Some options to operationalize population health drug pricing
There are many ways to do this but typically they will fall into one of two categories:
- Up-front agreement on a price-volume relationship based on the characteristics of the covered population
- An initial pricing estimate which is trued up at the end of the period using actual data on characteristics of the individuals who have used the drug
In this approach, the assumption is that payer and manufacturer can agree on an estimated distribution of risk and health benefit in the covered population. There can then be a spectrum of arrangements which essentially boil down to variants of a pre-agreed price volume relationship (with the assumption that at a given volume, the members with the highest risk and health benefit from the drug are treated first) so the average treatment price decreases monotonously with the number of patients treated. The advantage of this approach is that it is relatively simple – however it requires that the payer have a deep a priori understanding of the characteristics of the covered population and associated provider treatment behavior.
End of period true-up
This situation meets the three necessary conditions previously laid out for payer/biopharma risk-sharing to work:
- Uncertainty: because there is uncertainty of who will use the drug
- Win-win: a value proposition that enables both the manufacturer and the payer to see some upside
- Arbiter of value: A viable approach to collect data, determine outcomes, and attribute value
For this approach, payer and manufacturer need to come to agreement on a formula that quantifies the health benefit of treatment and associated $ value based on patient characteristics. Given that, a guess is made on what the average treatment price will be as a place-holder to use during the period. At the end of the period, using clinical information collected through the pre-authorization process for treatments, the aggregate drug payments are trued up to match the actual patient population who received the drugs. I.e. if they were lower disease risk/health benefit than expected, there will be a refund from the manufacturer to the payer, and vice-versa if they were higher disease risk/health benefit than expected. This is a more complicated process than for the up-front agreement approach, but it does not require such an a priori accurate estimate of the characteristics of the population that will be treated going forward.

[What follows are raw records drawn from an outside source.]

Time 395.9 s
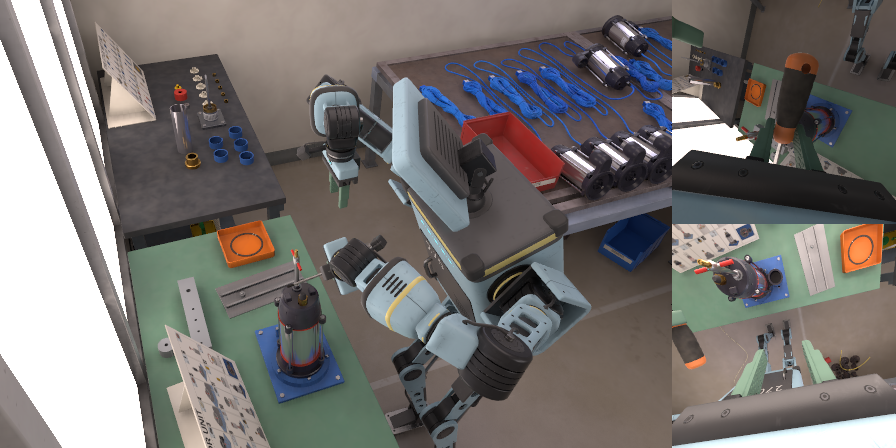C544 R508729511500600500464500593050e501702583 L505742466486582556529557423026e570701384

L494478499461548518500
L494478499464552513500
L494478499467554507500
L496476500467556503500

An approach to drug pricing that recognizes that the magnitude of the health benefit for treatment varies within the population covered by the drug label has the potential to lower the average price per treatment, increase access and health impact, and improve return on investment for the manufacturer. It however requires a non-trivial effort to implement which makes it a plausible approach for only some drug treatments: those that are both expected to lead to large spend and for which there is significant heterogeneity of benefit in the population covered by the indication.

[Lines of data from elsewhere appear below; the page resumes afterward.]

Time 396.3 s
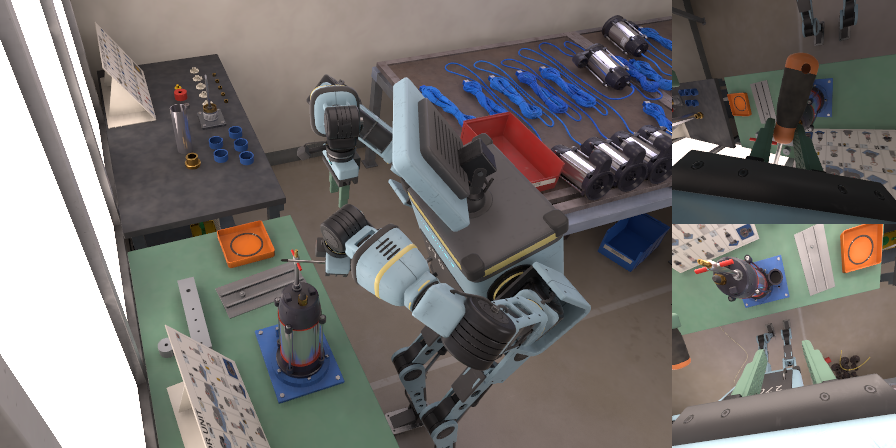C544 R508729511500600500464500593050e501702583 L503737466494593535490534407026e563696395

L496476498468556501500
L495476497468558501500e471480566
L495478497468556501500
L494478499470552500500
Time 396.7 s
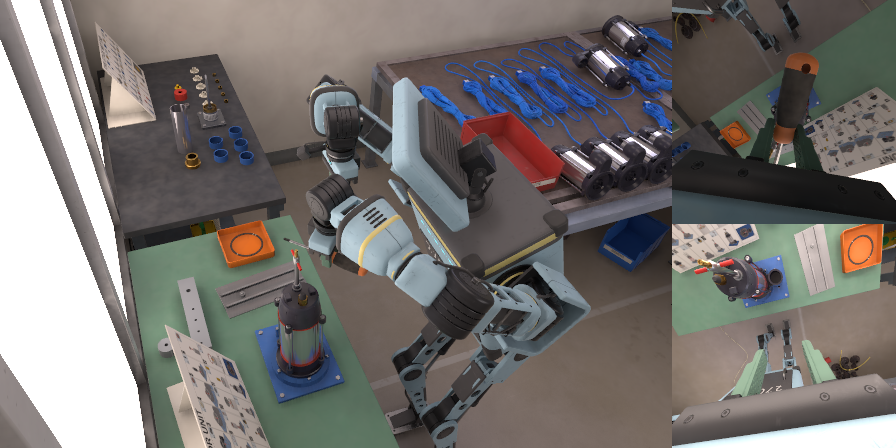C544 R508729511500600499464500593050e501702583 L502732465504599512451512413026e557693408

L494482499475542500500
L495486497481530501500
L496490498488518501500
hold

For this approach to work practically, one cannot be hung up on an absolutely accurate quantification of the health benefit per segment since this is clearly not achievable – the most one can hope for here in any circumstances is an estimate that will be better than the assumption of uniform value that underlies the traditional fixed price approach. That estimation needs to come from a collaboration between the holder of the clinical development data (the drug company) and the holder of the population data (the payer). But where the real bargaining comes in between the two is the overall factor converting these estimates to dollars.